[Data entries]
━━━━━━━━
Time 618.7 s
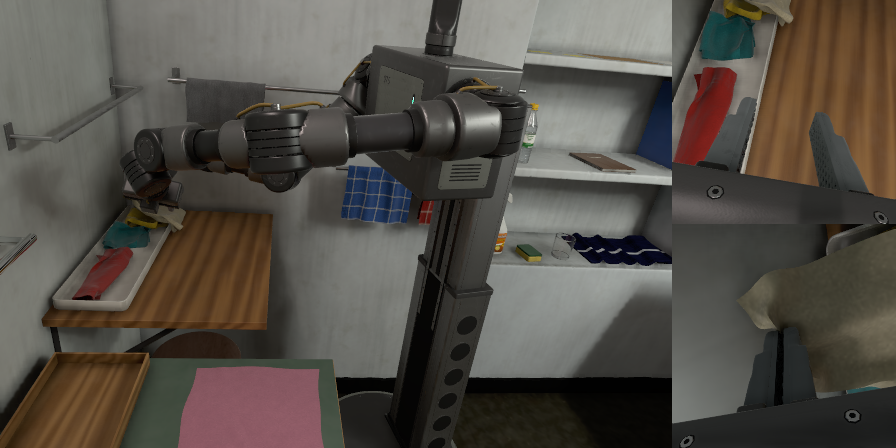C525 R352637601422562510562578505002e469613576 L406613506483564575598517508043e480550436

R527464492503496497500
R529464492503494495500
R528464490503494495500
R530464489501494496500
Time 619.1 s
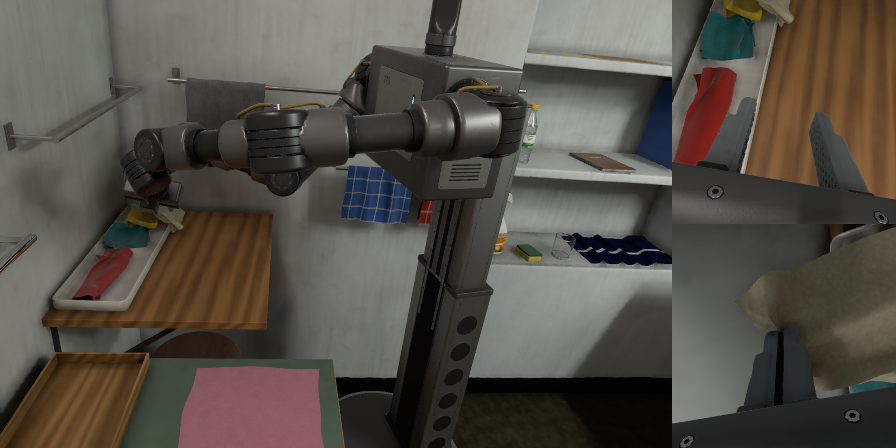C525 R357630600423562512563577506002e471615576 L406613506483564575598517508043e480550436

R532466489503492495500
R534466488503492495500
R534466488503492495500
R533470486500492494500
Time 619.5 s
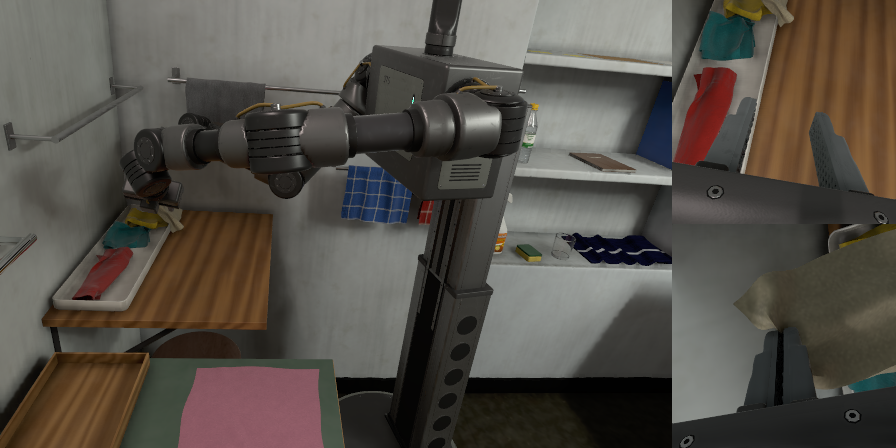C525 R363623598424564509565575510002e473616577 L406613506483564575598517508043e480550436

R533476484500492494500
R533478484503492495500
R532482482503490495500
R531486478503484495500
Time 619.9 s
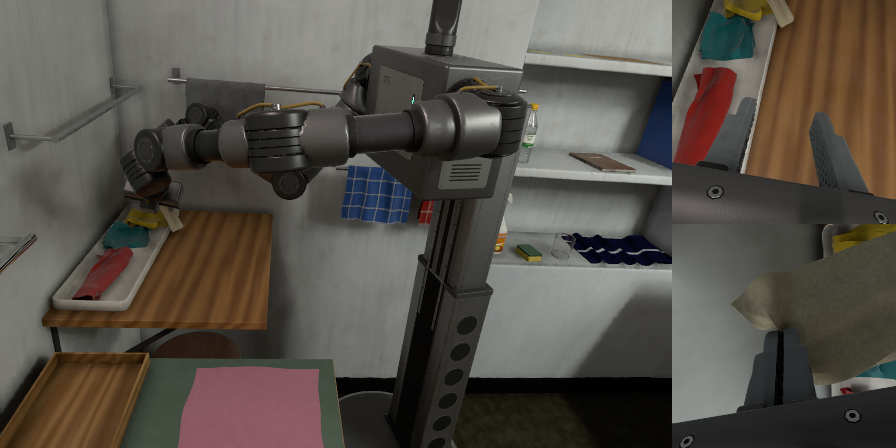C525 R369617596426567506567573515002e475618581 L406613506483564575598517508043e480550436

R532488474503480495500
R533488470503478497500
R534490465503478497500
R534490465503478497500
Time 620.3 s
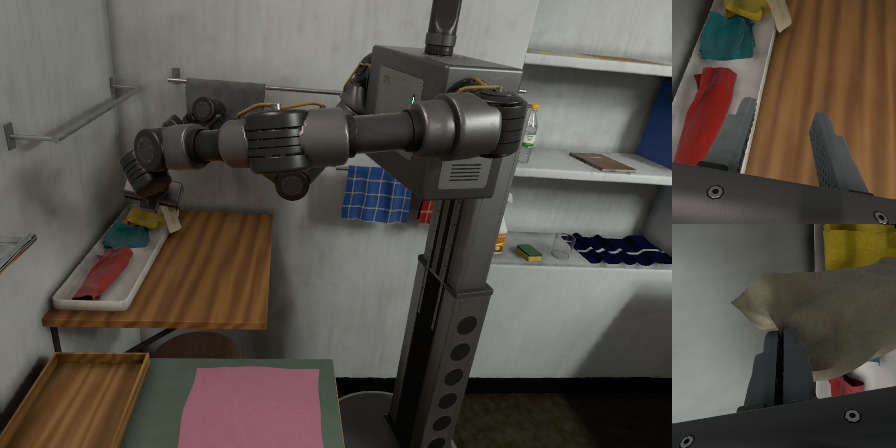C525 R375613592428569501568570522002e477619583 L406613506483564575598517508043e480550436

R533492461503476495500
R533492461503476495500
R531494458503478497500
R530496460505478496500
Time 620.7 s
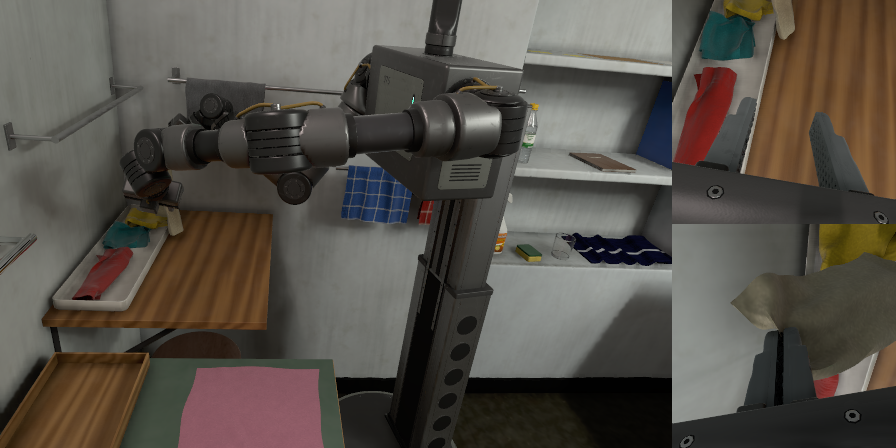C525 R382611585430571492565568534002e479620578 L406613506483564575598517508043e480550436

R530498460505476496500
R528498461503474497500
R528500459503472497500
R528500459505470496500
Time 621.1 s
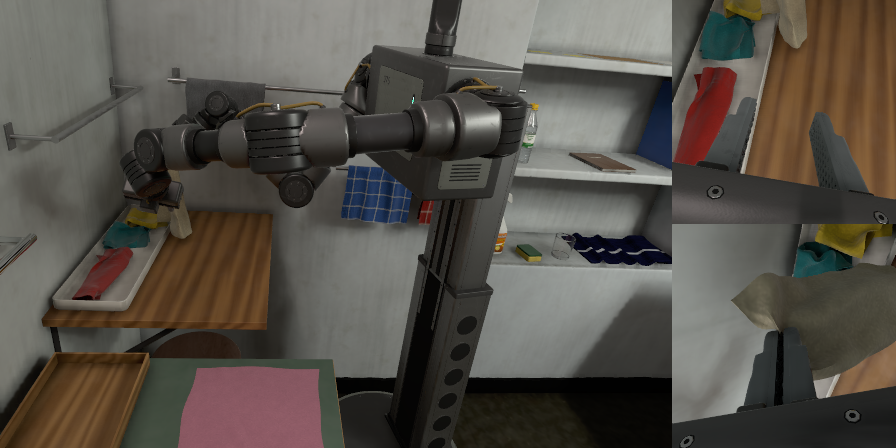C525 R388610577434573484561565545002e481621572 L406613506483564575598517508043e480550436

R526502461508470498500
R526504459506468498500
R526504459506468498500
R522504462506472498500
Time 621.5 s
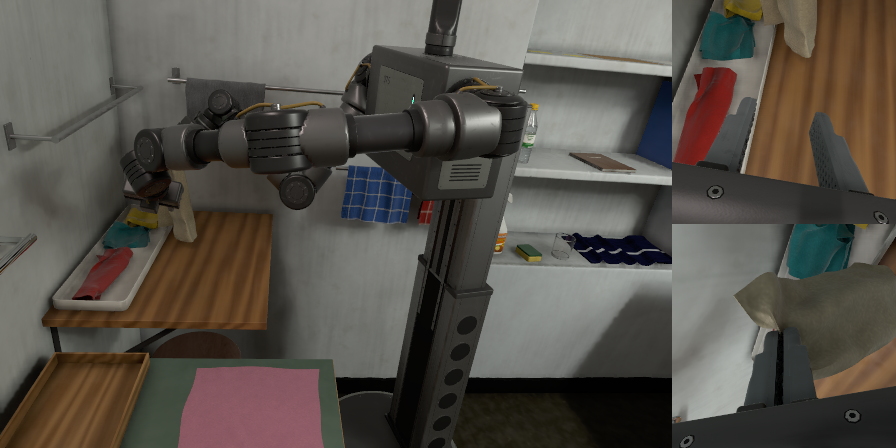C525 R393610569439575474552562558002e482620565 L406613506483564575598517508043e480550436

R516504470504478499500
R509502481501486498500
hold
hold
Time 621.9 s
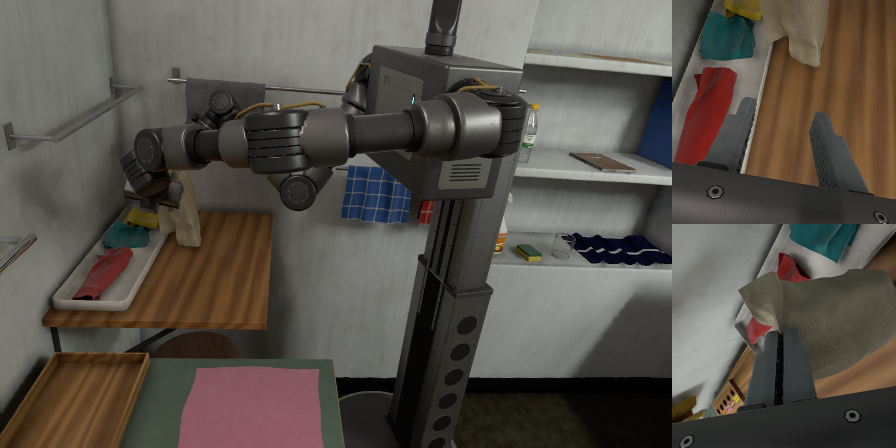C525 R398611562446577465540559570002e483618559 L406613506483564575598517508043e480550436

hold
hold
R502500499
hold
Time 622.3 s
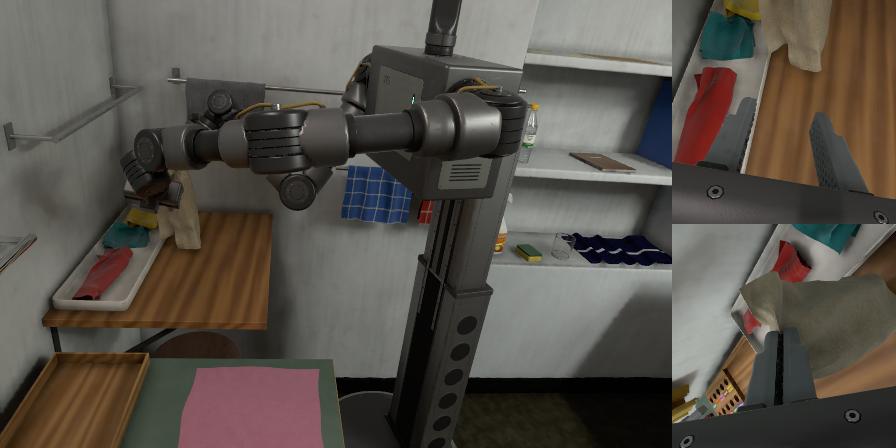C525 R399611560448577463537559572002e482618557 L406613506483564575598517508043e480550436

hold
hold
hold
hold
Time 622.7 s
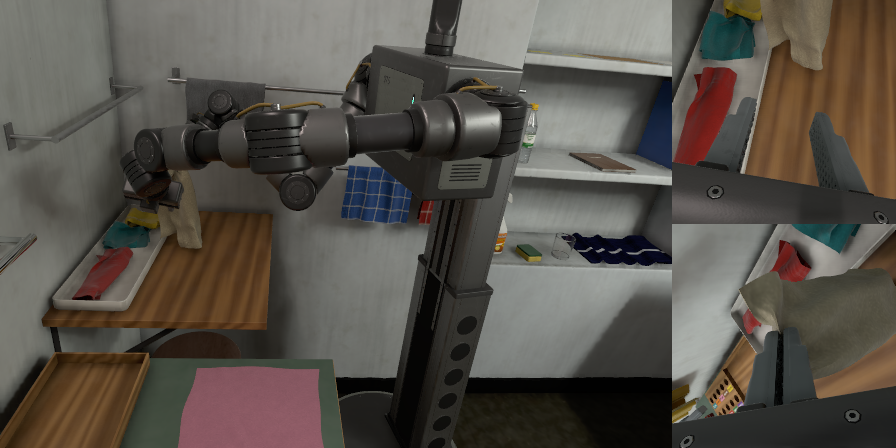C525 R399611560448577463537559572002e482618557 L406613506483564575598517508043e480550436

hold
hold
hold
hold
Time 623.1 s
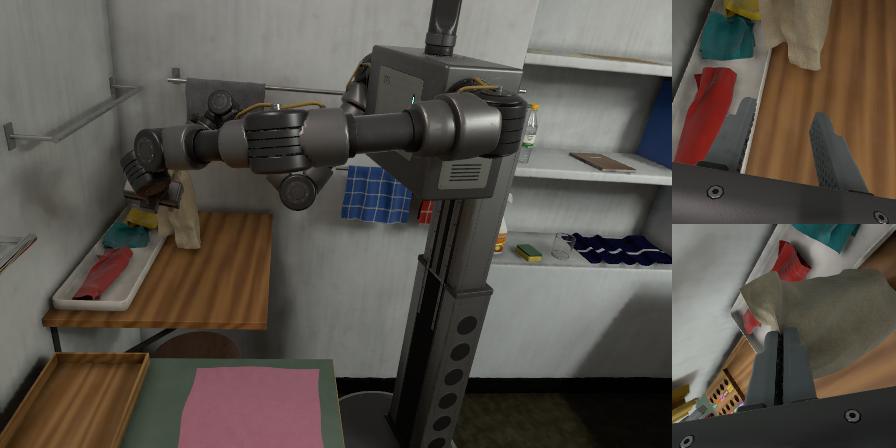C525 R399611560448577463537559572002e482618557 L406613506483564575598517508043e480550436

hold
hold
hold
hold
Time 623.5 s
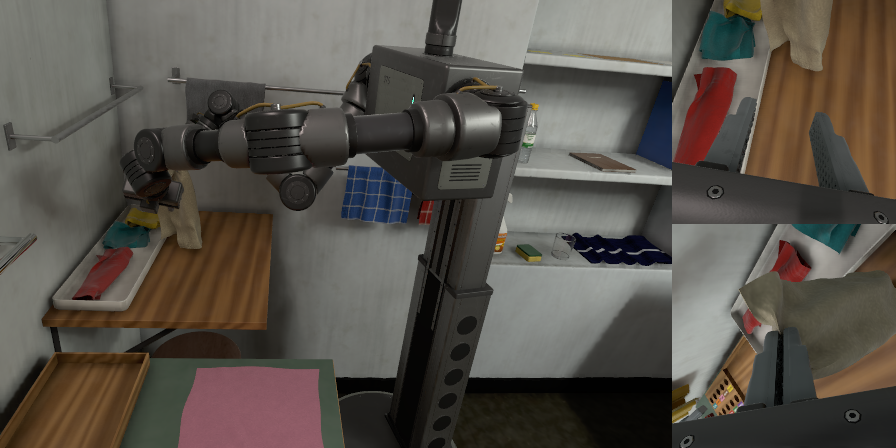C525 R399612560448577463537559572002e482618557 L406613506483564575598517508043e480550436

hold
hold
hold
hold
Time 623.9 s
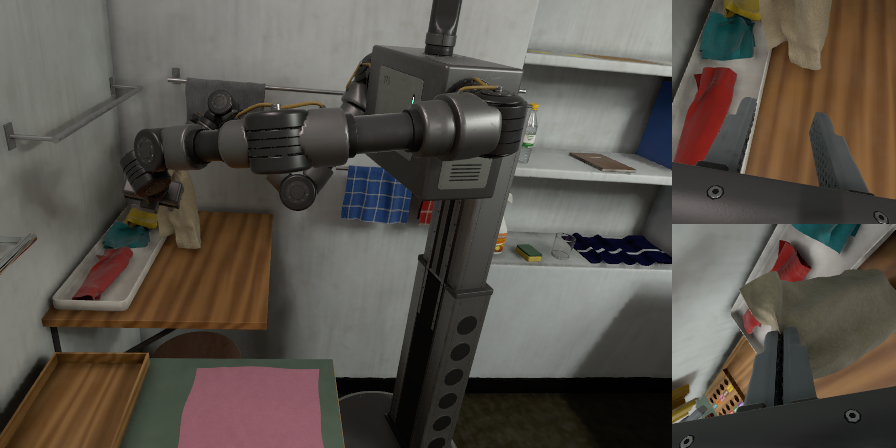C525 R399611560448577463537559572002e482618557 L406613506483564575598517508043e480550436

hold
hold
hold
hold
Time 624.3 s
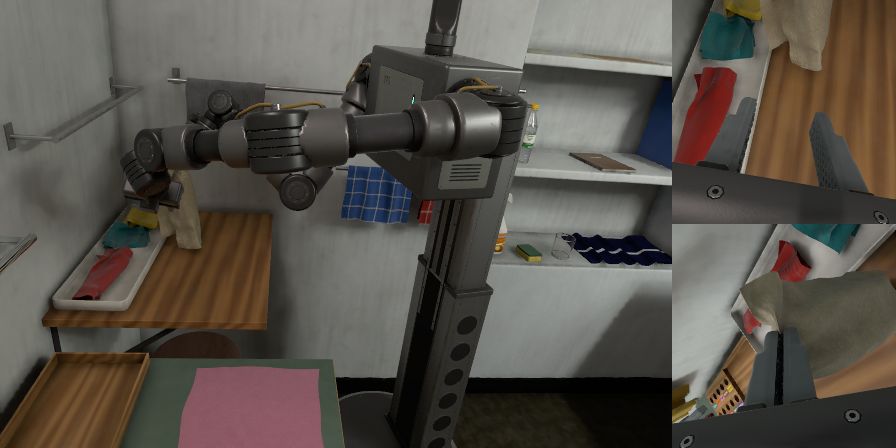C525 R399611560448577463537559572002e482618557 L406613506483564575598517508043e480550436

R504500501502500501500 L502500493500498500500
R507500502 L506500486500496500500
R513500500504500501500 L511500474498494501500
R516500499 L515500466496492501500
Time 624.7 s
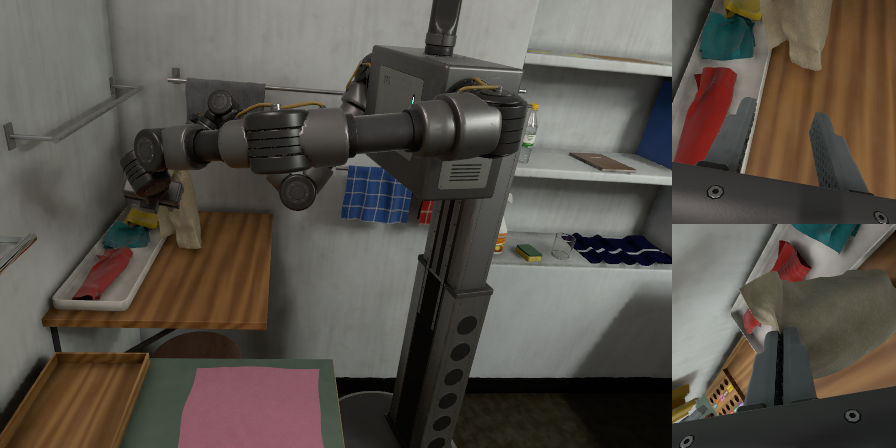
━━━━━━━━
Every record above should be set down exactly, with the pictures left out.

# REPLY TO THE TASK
Time 618.7 s
C525 R352637601422562510562578505002e469613576 L406613506483564575598517508043e480550436

R527464492503496497500
R529464492503494495500
R528464490503494495500
R530464489501494496500
Time 619.1 s
C525 R357630600423562512563577506002e471615576 L406613506483564575598517508043e480550436

R532466489503492495500
R534466488503492495500
R534466488503492495500
R533470486500492494500
Time 619.5 s
C525 R363623598424564509565575510002e473616577 L406613506483564575598517508043e480550436

R533476484500492494500
R533478484503492495500
R532482482503490495500
R531486478503484495500
Time 619.9 s
C525 R369617596426567506567573515002e475618581 L406613506483564575598517508043e480550436

R532488474503480495500
R533488470503478497500
R534490465503478497500
R534490465503478497500
Time 620.3 s
C525 R375613592428569501568570522002e477619583 L406613506483564575598517508043e480550436

R533492461503476495500
R533492461503476495500
R531494458503478497500
R530496460505478496500
Time 620.7 s
C525 R382611585430571492565568534002e479620578 L406613506483564575598517508043e480550436

R530498460505476496500
R528498461503474497500
R528500459503472497500
R528500459505470496500
Time 621.1 s
C525 R388610577434573484561565545002e481621572 L406613506483564575598517508043e480550436

R526502461508470498500
R526504459506468498500
R526504459506468498500
R522504462506472498500
Time 621.5 s
C525 R393610569439575474552562558002e482620565 L406613506483564575598517508043e480550436

R516504470504478499500
R509502481501486498500
hold
hold
Time 621.9 s
C525 R398611562446577465540559570002e483618559 L406613506483564575598517508043e480550436

hold
hold
R502500499
hold
Time 622.3 s
C525 R399611560448577463537559572002e482618557 L406613506483564575598517508043e480550436

hold
hold
hold
hold
Time 622.7 s
C525 R399611560448577463537559572002e482618557 L406613506483564575598517508043e480550436

hold
hold
hold
hold
Time 623.1 s
C525 R399611560448577463537559572002e482618557 L406613506483564575598517508043e480550436

hold
hold
hold
hold
Time 623.5 s
C525 R399612560448577463537559572002e482618557 L406613506483564575598517508043e480550436

hold
hold
hold
hold
Time 623.9 s
C525 R399611560448577463537559572002e482618557 L406613506483564575598517508043e480550436

hold
hold
hold
hold
Time 624.3 s
C525 R399611560448577463537559572002e482618557 L406613506483564575598517508043e480550436

R504500501502500501500 L502500493500498500500
R507500502 L506500486500496500500
R513500500504500501500 L511500474498494501500
R516500499 L515500466496492501500
Time 624.7 s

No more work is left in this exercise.